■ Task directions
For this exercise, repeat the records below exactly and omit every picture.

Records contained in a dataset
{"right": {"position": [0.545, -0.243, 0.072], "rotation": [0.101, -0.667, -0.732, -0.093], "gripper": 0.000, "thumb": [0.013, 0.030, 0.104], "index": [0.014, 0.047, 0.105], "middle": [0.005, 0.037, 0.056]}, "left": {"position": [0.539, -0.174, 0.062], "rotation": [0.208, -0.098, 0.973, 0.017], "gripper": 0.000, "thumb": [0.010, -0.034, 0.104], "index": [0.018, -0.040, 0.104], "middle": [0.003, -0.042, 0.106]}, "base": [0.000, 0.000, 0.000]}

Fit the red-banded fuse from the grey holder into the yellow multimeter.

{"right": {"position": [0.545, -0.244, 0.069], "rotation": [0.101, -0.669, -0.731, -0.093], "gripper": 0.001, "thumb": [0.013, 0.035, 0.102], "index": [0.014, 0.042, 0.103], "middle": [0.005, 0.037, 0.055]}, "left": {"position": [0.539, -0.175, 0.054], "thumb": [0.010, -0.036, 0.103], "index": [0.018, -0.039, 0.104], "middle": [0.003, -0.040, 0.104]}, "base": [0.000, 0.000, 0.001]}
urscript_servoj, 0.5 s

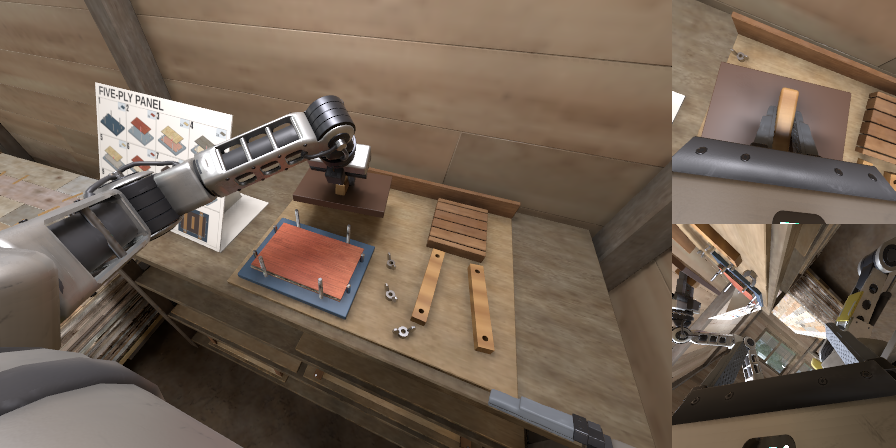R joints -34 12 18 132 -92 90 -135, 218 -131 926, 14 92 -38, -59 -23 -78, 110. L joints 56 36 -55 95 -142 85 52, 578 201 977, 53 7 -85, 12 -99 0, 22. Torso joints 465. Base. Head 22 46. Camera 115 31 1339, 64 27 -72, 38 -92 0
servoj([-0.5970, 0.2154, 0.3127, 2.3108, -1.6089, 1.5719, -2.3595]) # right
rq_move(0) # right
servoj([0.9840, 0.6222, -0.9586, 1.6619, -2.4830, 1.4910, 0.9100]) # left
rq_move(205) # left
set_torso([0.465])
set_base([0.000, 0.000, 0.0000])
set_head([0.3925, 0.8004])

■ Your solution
{"right": {"position": [0.545, -0.243, 0.072], "rotation": [0.101, -0.667, -0.732, -0.093], "gripper": 0.000, "thumb": [0.013, 0.030, 0.104], "index": [0.014, 0.047, 0.105], "middle": [0.005, 0.037, 0.056]}, "left": {"position": [0.539, -0.174, 0.062], "rotation": [0.208, -0.098, 0.973, 0.017], "gripper": 0.000, "thumb": [0.010, -0.034, 0.104], "index": [0.018, -0.040, 0.104], "middle": [0.003, -0.042, 0.106]}, "base": [0.000, 0.000, 0.000]}

Fit the red-banded fuse from the grey holder into the yellow multimeter.

{"right": {"position": [0.545, -0.244, 0.069], "rotation": [0.101, -0.669, -0.731, -0.093], "gripper": 0.001, "thumb": [0.013, 0.035, 0.102], "index": [0.014, 0.042, 0.103], "middle": [0.005, 0.037, 0.055]}, "left": {"position": [0.539, -0.175, 0.054], "thumb": [0.010, -0.036, 0.103], "index": [0.018, -0.039, 0.104], "middle": [0.003, -0.040, 0.104]}, "base": [0.000, 0.000, 0.001]}
urscript_servoj, 0.5 s

R joints -34 12 18 132 -92 90 -135, 218 -131 926, 14 92 -38, -59 -23 -78, 110. L joints 56 36 -55 95 -142 85 52, 578 201 977, 53 7 -85, 12 -99 0, 22. Torso joints 465. Base. Head 22 46. Camera 115 31 1339, 64 27 -72, 38 -92 0
servoj([-0.5970, 0.2154, 0.3127, 2.3108, -1.6089, 1.5719, -2.3595]) # right
rq_move(0) # right
servoj([0.9840, 0.6222, -0.9586, 1.6619, -2.4830, 1.4910, 0.9100]) # left
rq_move(205) # left
set_torso([0.465])
set_base([0.000, 0.000, 0.0000])
set_head([0.3925, 0.8004])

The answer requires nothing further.